The core function we need to consider is the joint data-hidden state density $p(\Po,\Ps|\ppm_\sp)$ which, rolled out in time, is
\eq{
    p(\Po,\Ps|\ppm_\sp) = p(\ps_0|\ppm_\sp)\prod_{t=1}^T p(\po_t|\ps_t,\ppm_\sp)p(\ps_t|\ps_{t-1},\ppm_\sp).
}
It is our aim to minimise a function of this function with respect to the individual hidden states $\ps_t$ as data points $\po_t, t \in 1,\dots,T$ arrive. Considering the first data point only we have
\eq{
    p(\po_1,\ps_1,\ps_0|\ppm_\sp) = p(\ps_0|\ppm_\sp)p(\po_1|\ps_1,\ppm_\sp)p(\ps_1|\ps_0,\ppm_\sp),
}
but we are not interested in the value of $\ps_0$ over which we have defined the prior distribution $p(\ps_0|\ppm_\sp)$. Hence, we would like to integrate $\ps_0$ out of the equation
\eq{\label{eq:prevstateintegral}
    p(\po_1,\ps_1|\ppm_\sp) = p(\po_1|\ps_1,\ppm_\sp)\int p(\ps_1|\ps_0,\ppm_\sp)p(\ps_0|\ppm_\sp) \ud\ps_0.
}
Because we consider nonlinear dynamics, the integral needs to be approximated, for example, by local linearisation (cf. extended Kalman filter), or by the unscented transform (cf. unscented Kalman filter).
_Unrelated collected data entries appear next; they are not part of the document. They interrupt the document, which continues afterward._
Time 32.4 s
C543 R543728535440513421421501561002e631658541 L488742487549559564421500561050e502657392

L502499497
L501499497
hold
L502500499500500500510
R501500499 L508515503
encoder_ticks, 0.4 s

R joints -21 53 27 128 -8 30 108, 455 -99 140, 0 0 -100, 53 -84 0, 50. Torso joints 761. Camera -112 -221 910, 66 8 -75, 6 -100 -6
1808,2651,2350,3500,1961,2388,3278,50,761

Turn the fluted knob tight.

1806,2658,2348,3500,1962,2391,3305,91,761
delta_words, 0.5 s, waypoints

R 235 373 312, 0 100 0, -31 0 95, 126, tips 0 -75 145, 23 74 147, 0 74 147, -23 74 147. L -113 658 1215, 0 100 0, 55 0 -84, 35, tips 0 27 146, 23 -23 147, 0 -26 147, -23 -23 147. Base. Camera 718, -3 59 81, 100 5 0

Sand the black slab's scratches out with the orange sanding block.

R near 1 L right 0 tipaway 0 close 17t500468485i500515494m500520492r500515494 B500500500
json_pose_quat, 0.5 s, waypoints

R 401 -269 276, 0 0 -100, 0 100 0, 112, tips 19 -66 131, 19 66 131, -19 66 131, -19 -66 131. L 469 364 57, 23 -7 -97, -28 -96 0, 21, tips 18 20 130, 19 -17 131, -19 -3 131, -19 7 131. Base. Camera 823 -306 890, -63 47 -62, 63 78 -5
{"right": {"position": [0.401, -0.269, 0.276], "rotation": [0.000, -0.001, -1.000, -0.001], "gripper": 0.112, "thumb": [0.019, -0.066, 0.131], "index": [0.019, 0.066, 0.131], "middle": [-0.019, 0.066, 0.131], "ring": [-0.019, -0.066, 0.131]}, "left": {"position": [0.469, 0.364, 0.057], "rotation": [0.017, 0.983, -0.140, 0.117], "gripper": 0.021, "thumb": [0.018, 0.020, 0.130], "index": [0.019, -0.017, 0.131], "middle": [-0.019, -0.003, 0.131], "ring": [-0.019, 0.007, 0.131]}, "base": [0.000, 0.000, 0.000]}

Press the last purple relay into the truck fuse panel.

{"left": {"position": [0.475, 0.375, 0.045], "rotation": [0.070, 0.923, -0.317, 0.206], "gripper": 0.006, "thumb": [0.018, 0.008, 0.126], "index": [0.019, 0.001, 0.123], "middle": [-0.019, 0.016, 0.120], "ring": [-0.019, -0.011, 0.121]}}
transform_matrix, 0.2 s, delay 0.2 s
\paragraph{Remark:} In Friston's original proposal \cite{Friston2008a, Friston2008} the prior $p(\ps_0|\ppm_\sp)$ is approximated using a delta function such that the integral simplifies to
\eq{
    \int p(\ps_1|\ps_0,\ppm_\sp)p(\ps_0|\ppm_\sp) \ud\ps_0 \approx p(\ps_1|\ppm_{\ss_0}, \ppm_\sp)
}
where $\ppm_{\ss_0}$ is the value for $\ps_0$ selected by the delta function, e.g., the mean of the original prior distribution. This is the simplest, computationally most efficient approximation of the integral you can make, but it ignores all uncertainty over the previous hidden state.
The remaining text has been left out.